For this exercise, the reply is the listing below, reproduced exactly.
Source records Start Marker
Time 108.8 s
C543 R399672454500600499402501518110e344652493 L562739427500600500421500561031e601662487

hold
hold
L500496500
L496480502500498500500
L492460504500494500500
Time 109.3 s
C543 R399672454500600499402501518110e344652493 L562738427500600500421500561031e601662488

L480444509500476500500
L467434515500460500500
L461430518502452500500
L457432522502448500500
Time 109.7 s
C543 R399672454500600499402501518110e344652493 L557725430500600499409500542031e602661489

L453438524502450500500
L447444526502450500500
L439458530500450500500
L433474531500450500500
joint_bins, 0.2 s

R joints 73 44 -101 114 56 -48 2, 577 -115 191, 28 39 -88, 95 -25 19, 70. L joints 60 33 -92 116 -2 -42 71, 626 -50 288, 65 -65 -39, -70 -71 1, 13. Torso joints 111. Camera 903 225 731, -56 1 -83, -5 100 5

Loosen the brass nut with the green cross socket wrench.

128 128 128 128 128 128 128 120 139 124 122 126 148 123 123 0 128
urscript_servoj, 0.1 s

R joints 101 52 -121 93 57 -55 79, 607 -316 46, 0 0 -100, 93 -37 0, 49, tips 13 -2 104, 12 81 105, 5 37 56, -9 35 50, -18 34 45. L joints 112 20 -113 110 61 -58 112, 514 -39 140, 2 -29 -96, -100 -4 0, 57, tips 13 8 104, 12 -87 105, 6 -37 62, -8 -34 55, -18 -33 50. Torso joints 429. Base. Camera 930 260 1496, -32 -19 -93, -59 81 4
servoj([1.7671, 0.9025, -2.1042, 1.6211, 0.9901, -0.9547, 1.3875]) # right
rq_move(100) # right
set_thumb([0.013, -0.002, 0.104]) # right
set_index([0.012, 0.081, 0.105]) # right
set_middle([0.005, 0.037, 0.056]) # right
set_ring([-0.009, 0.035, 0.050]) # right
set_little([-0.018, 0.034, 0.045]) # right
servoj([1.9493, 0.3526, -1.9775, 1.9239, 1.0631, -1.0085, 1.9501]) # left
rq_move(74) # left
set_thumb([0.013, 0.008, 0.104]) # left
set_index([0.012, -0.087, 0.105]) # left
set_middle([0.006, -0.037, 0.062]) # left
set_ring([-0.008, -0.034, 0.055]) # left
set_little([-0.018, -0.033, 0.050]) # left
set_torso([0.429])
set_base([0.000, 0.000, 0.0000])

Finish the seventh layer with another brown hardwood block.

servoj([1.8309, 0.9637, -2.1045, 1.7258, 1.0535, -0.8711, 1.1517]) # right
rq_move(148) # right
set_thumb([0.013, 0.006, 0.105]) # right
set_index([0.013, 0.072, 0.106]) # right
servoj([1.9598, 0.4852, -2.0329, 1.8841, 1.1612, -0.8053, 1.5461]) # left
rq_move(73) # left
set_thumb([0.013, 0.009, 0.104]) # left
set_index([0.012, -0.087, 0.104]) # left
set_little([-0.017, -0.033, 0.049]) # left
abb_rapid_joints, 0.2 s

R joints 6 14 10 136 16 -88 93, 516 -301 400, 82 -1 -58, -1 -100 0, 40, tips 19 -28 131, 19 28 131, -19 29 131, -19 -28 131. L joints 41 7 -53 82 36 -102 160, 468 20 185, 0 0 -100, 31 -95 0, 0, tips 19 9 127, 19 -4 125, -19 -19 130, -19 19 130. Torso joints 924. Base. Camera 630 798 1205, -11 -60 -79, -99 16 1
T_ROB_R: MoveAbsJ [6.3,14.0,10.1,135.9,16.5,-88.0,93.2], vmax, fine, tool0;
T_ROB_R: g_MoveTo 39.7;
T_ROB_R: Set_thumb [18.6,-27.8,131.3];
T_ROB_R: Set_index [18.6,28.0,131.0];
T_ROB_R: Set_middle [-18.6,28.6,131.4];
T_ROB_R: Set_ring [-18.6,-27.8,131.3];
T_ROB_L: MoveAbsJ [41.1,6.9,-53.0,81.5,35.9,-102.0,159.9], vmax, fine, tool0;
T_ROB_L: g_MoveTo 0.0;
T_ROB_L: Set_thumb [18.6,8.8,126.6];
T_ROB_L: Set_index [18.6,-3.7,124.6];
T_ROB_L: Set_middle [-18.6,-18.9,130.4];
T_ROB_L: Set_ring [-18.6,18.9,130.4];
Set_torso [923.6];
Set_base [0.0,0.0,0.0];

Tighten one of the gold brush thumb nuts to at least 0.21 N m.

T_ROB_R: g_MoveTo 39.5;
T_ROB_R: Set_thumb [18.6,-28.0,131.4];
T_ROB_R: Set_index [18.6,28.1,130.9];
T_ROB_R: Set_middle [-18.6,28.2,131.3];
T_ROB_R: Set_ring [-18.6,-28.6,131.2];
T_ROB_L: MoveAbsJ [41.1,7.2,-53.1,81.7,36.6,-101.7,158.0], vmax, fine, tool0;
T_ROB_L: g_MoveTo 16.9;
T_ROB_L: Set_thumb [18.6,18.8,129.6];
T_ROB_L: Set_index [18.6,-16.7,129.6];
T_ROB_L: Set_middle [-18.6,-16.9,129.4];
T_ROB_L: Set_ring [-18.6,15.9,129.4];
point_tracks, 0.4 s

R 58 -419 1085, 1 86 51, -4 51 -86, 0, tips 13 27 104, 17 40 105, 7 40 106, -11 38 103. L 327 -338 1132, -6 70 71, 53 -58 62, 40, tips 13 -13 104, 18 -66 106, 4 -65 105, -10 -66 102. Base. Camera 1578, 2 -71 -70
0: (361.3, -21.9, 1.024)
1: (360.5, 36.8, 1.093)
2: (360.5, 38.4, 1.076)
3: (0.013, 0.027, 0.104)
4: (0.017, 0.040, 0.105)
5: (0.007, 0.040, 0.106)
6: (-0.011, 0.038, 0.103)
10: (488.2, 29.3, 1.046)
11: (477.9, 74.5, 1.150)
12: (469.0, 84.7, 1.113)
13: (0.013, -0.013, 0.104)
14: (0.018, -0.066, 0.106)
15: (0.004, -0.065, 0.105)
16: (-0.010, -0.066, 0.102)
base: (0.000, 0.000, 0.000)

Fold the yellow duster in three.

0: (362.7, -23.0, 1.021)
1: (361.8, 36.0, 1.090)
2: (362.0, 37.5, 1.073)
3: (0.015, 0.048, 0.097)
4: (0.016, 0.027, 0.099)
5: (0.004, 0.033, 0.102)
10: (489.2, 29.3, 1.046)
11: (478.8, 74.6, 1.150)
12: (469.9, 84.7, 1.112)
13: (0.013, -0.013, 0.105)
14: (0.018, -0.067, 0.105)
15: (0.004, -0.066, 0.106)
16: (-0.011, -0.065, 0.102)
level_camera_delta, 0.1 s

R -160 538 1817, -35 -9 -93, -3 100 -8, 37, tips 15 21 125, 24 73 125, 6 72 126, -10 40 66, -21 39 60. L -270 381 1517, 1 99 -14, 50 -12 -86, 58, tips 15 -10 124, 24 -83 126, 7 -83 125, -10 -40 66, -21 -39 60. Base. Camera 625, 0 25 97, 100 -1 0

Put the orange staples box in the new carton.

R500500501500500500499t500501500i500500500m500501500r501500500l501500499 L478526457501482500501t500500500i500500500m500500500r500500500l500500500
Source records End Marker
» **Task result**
Time 108.8 s
C543 R399672454500600499402501518110e344652493 L562739427500600500421500561031e601662487

hold
hold
L500496500
L496480502500498500500
L492460504500494500500
Time 109.3 s
C543 R399672454500600499402501518110e344652493 L562738427500600500421500561031e601662488

L480444509500476500500
L467434515500460500500
L461430518502452500500
L457432522502448500500
Time 109.7 s
C543 R399672454500600499402501518110e344652493 L557725430500600499409500542031e602661489

L453438524502450500500
L447444526502450500500
L439458530500450500500
L433474531500450500500
joint_bins, 0.2 s

R joints 73 44 -101 114 56 -48 2, 577 -115 191, 28 39 -88, 95 -25 19, 70. L joints 60 33 -92 116 -2 -42 71, 626 -50 288, 65 -65 -39, -70 -71 1, 13. Torso joints 111. Camera 903 225 731, -56 1 -83, -5 100 5

Loosen the brass nut with the green cross socket wrench.

128 128 128 128 128 128 128 120 139 124 122 126 148 123 123 0 128
urscript_servoj, 0.1 s

R joints 101 52 -121 93 57 -55 79, 607 -316 46, 0 0 -100, 93 -37 0, 49, tips 13 -2 104, 12 81 105, 5 37 56, -9 35 50, -18 34 45. L joints 112 20 -113 110 61 -58 112, 514 -39 140, 2 -29 -96, -100 -4 0, 57, tips 13 8 104, 12 -87 105, 6 -37 62, -8 -34 55, -18 -33 50. Torso joints 429. Base. Camera 930 260 1496, -32 -19 -93, -59 81 4
servoj([1.7671, 0.9025, -2.1042, 1.6211, 0.9901, -0.9547, 1.3875]) # right
rq_move(100) # right
set_thumb([0.013, -0.002, 0.104]) # right
set_index([0.012, 0.081, 0.105]) # right
set_middle([0.005, 0.037, 0.056]) # right
set_ring([-0.009, 0.035, 0.050]) # right
set_little([-0.018, 0.034, 0.045]) # right
servoj([1.9493, 0.3526, -1.9775, 1.9239, 1.0631, -1.0085, 1.9501]) # left
rq_move(74) # left
set_thumb([0.013, 0.008, 0.104]) # left
set_index([0.012, -0.087, 0.105]) # left
set_middle([0.006, -0.037, 0.062]) # left
set_ring([-0.008, -0.034, 0.055]) # left
set_little([-0.018, -0.033, 0.050]) # left
set_torso([0.429])
set_base([0.000, 0.000, 0.0000])

Finish the seventh layer with another brown hardwood block.

servoj([1.8309, 0.9637, -2.1045, 1.7258, 1.0535, -0.8711, 1.1517]) # right
rq_move(148) # right
set_thumb([0.013, 0.006, 0.105]) # right
set_index([0.013, 0.072, 0.106]) # right
servoj([1.9598, 0.4852, -2.0329, 1.8841, 1.1612, -0.8053, 1.5461]) # left
rq_move(73) # left
set_thumb([0.013, 0.009, 0.104]) # left
set_index([0.012, -0.087, 0.104]) # left
set_little([-0.017, -0.033, 0.049]) # left
abb_rapid_joints, 0.2 s

R joints 6 14 10 136 16 -88 93, 516 -301 400, 82 -1 -58, -1 -100 0, 40, tips 19 -28 131, 19 28 131, -19 29 131, -19 -28 131. L joints 41 7 -53 82 36 -102 160, 468 20 185, 0 0 -100, 31 -95 0, 0, tips 19 9 127, 19 -4 125, -19 -19 130, -19 19 130. Torso joints 924. Base. Camera 630 798 1205, -11 -60 -79, -99 16 1
T_ROB_R: MoveAbsJ [6.3,14.0,10.1,135.9,16.5,-88.0,93.2], vmax, fine, tool0;
T_ROB_R: g_MoveTo 39.7;
T_ROB_R: Set_thumb [18.6,-27.8,131.3];
T_ROB_R: Set_index [18.6,28.0,131.0];
T_ROB_R: Set_middle [-18.6,28.6,131.4];
T_ROB_R: Set_ring [-18.6,-27.8,131.3];
T_ROB_L: MoveAbsJ [41.1,6.9,-53.0,81.5,35.9,-102.0,159.9], vmax, fine, tool0;
T_ROB_L: g_MoveTo 0.0;
T_ROB_L: Set_thumb [18.6,8.8,126.6];
T_ROB_L: Set_index [18.6,-3.7,124.6];
T_ROB_L: Set_middle [-18.6,-18.9,130.4];
T_ROB_L: Set_ring [-18.6,18.9,130.4];
Set_torso [923.6];
Set_base [0.0,0.0,0.0];

Tighten one of the gold brush thumb nuts to at least 0.21 N m.

T_ROB_R: g_MoveTo 39.5;
T_ROB_R: Set_thumb [18.6,-28.0,131.4];
T_ROB_R: Set_index [18.6,28.1,130.9];
T_ROB_R: Set_middle [-18.6,28.2,131.3];
T_ROB_R: Set_ring [-18.6,-28.6,131.2];
T_ROB_L: MoveAbsJ [41.1,7.2,-53.1,81.7,36.6,-101.7,158.0], vmax, fine, tool0;
T_ROB_L: g_MoveTo 16.9;
T_ROB_L: Set_thumb [18.6,18.8,129.6];
T_ROB_L: Set_index [18.6,-16.7,129.6];
T_ROB_L: Set_middle [-18.6,-16.9,129.4];
T_ROB_L: Set_ring [-18.6,15.9,129.4];
point_tracks, 0.4 s

R 58 -419 1085, 1 86 51, -4 51 -86, 0, tips 13 27 104, 17 40 105, 7 40 106, -11 38 103. L 327 -338 1132, -6 70 71, 53 -58 62, 40, tips 13 -13 104, 18 -66 106, 4 -65 105, -10 -66 102. Base. Camera 1578, 2 -71 -70
0: (361.3, -21.9, 1.024)
1: (360.5, 36.8, 1.093)
2: (360.5, 38.4, 1.076)
3: (0.013, 0.027, 0.104)
4: (0.017, 0.040, 0.105)
5: (0.007, 0.040, 0.106)
6: (-0.011, 0.038, 0.103)
10: (488.2, 29.3, 1.046)
11: (477.9, 74.5, 1.150)
12: (469.0, 84.7, 1.113)
13: (0.013, -0.013, 0.104)
14: (0.018, -0.066, 0.106)
15: (0.004, -0.065, 0.105)
16: (-0.010, -0.066, 0.102)
base: (0.000, 0.000, 0.000)

Fold the yellow duster in three.

0: (362.7, -23.0, 1.021)
1: (361.8, 36.0, 1.090)
2: (362.0, 37.5, 1.073)
3: (0.015, 0.048, 0.097)
4: (0.016, 0.027, 0.099)
5: (0.004, 0.033, 0.102)
10: (489.2, 29.3, 1.046)
11: (478.8, 74.6, 1.150)
12: (469.9, 84.7, 1.112)
13: (0.013, -0.013, 0.105)
14: (0.018, -0.067, 0.105)
15: (0.004, -0.066, 0.106)
16: (-0.011, -0.065, 0.102)
level_camera_delta, 0.1 s

R -160 538 1817, -35 -9 -93, -3 100 -8, 37, tips 15 21 125, 24 73 125, 6 72 126, -10 40 66, -21 39 60. L -270 381 1517, 1 99 -14, 50 -12 -86, 58, tips 15 -10 124, 24 -83 126, 7 -83 125, -10 -40 66, -21 -39 60. Base. Camera 625, 0 25 97, 100 -1 0

Put the orange staples box in the new carton.

R500500501500500500499t500501500i500500500m500501500r501500500l501500499 L478526457501482500501t500500500i500500500m500500500r500500500l500500500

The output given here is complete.